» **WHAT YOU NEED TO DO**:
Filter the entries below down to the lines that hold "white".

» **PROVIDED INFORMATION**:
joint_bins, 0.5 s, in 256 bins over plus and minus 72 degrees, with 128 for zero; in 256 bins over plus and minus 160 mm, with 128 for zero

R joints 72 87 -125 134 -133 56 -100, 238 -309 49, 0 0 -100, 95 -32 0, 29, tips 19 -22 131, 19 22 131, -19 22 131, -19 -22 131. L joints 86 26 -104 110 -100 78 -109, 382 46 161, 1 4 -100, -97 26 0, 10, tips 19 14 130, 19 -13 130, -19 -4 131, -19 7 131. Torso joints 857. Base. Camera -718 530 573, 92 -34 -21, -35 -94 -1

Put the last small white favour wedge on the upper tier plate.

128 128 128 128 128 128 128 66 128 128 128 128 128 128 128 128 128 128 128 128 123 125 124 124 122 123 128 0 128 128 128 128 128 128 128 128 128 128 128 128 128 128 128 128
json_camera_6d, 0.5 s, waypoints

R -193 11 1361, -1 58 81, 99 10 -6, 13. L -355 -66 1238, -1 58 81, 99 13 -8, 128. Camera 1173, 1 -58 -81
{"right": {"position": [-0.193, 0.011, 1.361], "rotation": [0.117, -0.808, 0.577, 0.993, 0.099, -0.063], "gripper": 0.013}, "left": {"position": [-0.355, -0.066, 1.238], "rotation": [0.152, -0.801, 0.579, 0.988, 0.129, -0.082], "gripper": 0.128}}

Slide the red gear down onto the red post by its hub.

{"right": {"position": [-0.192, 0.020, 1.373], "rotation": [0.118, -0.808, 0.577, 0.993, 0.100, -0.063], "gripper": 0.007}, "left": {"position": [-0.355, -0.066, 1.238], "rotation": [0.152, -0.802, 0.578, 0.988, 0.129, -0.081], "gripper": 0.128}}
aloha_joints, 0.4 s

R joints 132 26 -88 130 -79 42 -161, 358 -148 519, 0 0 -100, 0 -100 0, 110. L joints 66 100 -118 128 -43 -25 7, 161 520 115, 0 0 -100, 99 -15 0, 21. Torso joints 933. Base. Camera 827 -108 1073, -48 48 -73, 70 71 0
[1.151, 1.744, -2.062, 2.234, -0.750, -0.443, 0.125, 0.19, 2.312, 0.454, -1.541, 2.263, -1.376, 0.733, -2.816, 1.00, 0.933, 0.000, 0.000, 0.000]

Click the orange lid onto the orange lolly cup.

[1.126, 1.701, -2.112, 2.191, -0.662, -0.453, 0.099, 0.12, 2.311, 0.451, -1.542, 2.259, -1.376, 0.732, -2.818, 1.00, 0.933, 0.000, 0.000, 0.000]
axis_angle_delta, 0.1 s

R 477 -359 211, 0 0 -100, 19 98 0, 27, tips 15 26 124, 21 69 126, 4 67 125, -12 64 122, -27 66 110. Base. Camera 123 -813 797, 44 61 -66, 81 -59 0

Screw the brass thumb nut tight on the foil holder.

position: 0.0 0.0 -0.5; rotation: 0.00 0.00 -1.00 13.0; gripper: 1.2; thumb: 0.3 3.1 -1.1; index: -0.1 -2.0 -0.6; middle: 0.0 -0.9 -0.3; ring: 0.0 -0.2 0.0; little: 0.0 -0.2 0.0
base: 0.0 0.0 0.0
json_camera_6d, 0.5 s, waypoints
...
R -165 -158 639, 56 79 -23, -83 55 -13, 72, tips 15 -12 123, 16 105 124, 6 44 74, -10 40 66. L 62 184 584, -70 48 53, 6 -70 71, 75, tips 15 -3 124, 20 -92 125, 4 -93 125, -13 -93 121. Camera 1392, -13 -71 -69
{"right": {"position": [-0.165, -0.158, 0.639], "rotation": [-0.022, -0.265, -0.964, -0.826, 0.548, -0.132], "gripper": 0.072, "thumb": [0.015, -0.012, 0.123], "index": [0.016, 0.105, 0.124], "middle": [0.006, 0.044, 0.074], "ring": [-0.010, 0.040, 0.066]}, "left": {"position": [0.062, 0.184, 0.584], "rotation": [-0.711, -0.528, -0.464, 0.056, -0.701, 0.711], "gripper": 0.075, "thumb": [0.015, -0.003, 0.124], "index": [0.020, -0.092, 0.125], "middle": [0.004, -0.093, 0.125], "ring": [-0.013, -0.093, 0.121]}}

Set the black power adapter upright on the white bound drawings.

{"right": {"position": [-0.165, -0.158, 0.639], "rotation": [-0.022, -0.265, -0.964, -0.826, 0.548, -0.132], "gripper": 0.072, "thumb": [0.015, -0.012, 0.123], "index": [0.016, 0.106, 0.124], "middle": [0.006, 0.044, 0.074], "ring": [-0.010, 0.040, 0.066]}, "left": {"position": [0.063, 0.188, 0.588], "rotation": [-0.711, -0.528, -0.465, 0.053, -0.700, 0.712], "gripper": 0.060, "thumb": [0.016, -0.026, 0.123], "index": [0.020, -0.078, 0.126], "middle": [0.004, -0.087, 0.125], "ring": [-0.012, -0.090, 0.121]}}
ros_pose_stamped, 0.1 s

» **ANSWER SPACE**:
Put the last small white favour wedge on the upper tier plate.
Set the black power adapter upright on the white bound drawings.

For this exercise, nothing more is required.